Кэссельранд покачал головой.
– Нет, она не стала королевой, но ее власть была сильнее, чем у любого правителя в мире. Каждый правитель не уверен до конца, выполнят ли его волю, не отыщется ли каких-то препятствий, не строят ли за его спиной козни и интриги. Аредейла была уверена в своей власти над Вальгеллем, а значит, над всем Круаханом.
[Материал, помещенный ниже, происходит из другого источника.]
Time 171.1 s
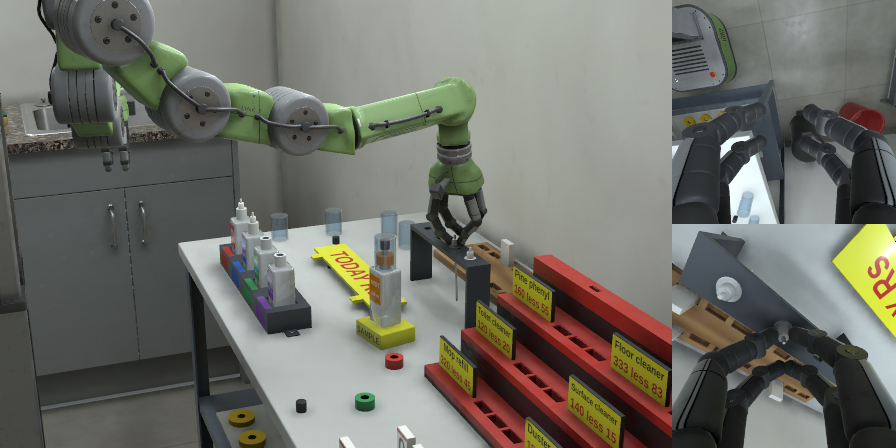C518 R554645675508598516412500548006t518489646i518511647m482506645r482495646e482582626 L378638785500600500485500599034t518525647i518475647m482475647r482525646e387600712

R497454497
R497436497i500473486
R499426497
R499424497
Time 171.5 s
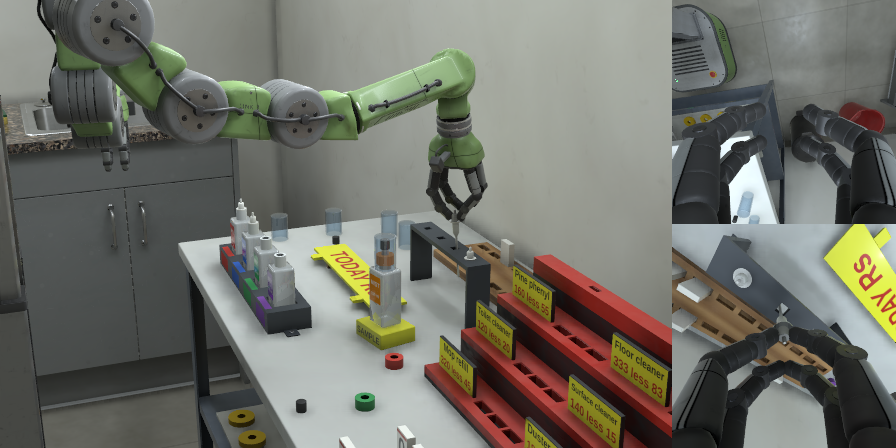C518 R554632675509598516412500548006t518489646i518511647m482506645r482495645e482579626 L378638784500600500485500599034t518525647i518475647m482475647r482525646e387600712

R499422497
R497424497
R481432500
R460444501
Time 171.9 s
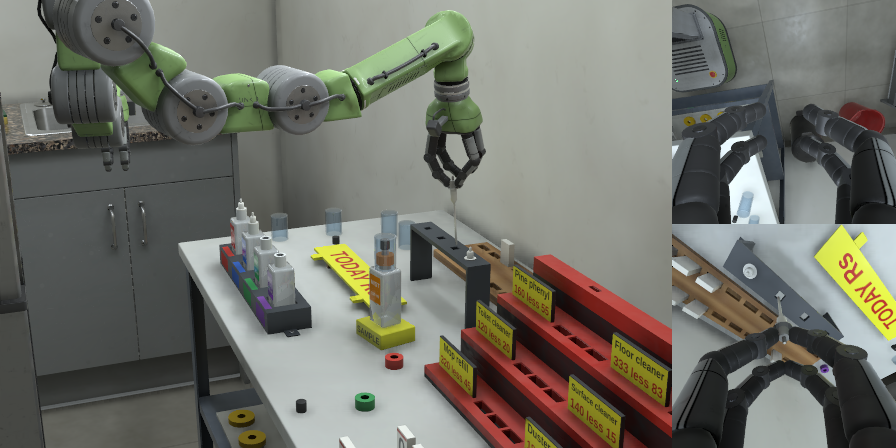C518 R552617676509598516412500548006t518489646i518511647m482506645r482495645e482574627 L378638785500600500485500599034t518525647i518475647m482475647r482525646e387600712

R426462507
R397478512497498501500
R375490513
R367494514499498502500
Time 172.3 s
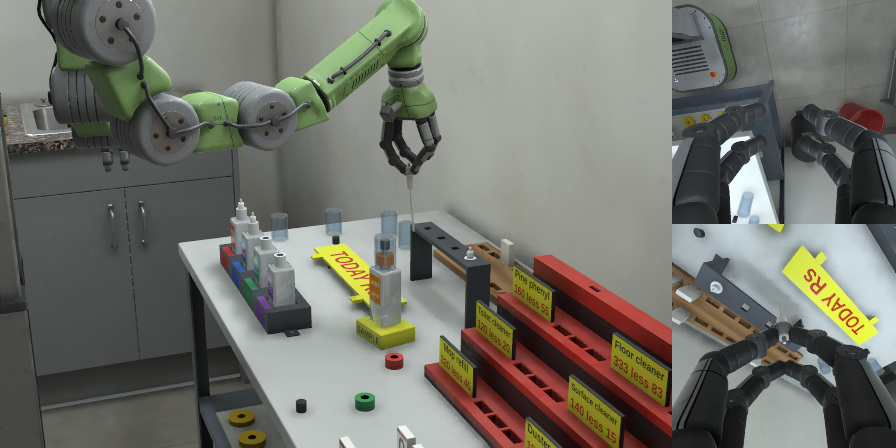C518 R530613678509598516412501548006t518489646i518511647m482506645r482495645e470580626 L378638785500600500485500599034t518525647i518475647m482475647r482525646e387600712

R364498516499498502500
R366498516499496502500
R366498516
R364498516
Она знала, что если она лишит его возможности хотя бы изредка видеть ее, он будет в беспамятстве ползать возле дверей ее комнаты. Вначале ей было достаточно драгоценностей и красивых вещей, которыми ее окружил король. Но крылатые в общем-то равнодушны к золоту. А вот сознание того, что по одному твоему слову людей могут лишить должности и отправить в вечную ссылку, или, наоборот, вознести до необычайных высот самого неприметного из твоих соплеменников лишь за то, что он твой троюродный кузен, хотя ты сама с трудом вспоминаешь его имя, если ты можешь движением пальца начать войну, а потом также небрежно остановить ее – это было слишком сильным искушением. Душа Аредейлы не знала любви и привязанности, а настойчивые ласки Вальгелля порождали в ней только глухую ненависть. Почему кто-то еще должен быть счастлив, если она не знает счастья?
– Отчего она так и не полюбила его? – Набигэйль много раз слышала эту историю, но почему-то именно сейчас она разомкнула губы, подавшись вперед. – Разве он не отдал ей все, что у него было?
– Этого недостаточно даже для маленькой привязанности, Наби. Любовь почти никогда не бывает взаимной. Люди чаще задумываются о природе любви, чем мы, так вот, кто-то из людей сказал – один человек любит, а другой всего лишь разрешает себя любить. А наши мудрецы сказали бы так: и тот, и другой одинаково неразумны…
А любовь короля Вальгелля – думаю, что каждый из его подданных отдал бы половину своего состояния, чтобы избавить своего повелителя от нее. Надо отдать ему должное – некоторое время он сопротивлялся Аредейле. Он даже согласился взять в королевы маленькую дочь султана из Эбры, как настойчиво просили его людские советники. Их потомки до сих пор сидят на троне Круахана. Но свадьба лмшь добавила к его чувству к Аредейле безысходность и ощущение вины. Он стал позволять ей все, что бы она ни попросила. Любой из рода Дарренгар чувствовал себя в Круахане более безнаказанным, чем первые из королевских приближенных. Крылатые родственники Аредейлы могли все – отобрать приглянувшийся им замок, воткнуть нож в горло каждому, кто пытался им сказать хотя бы слово поперек. Видя проносящиеся над головой фигуры с развернутыми крыльями, все невольно втягивали голову в плечи и пытались поскорее убраться с дороги. Наверно, с тех пор крылатые считаются воплощением зла. Потом мы стерли имя Дарренгар из своих списков родословных, но это не сильно изменило отношение людей к нам.
– А дальше? – мрачно спросила Гвендолен, хмуря брови. Она начинала вспоминать, что Кэс уже рассказывал нечто подобное, но ей тогда это так не понравилось, что она постаралась максимально быстро все забыть.
– Дальше… – Кэссельранд помолчал. – Главным противником рода Аредейлы при дворе был старый канцлер и хранитель ключей Мэссин, личный друг короля. Легенды о его честности передавались из уст в уста, и поэтому никто не удивился, что в столице начались народные волнения, после того как канцлер был арестован и брошен в тюрьму по обвинению в расточительстве казны и взятках. Делегации всех сословий обивали пороги королевских покоев, чтобы добиться его помилования. Но Вальгелль был непоколебим. Через два месяца Мэссин в последний раз посмотрел на ослепительно белое солнце со своей плахи на главной площади Круахана. Прямо напротив в наспех сколоченной ложе сидела Аредейла, сложив на плечах серебристые крылья, как плащ, и торжествующе улыбалась.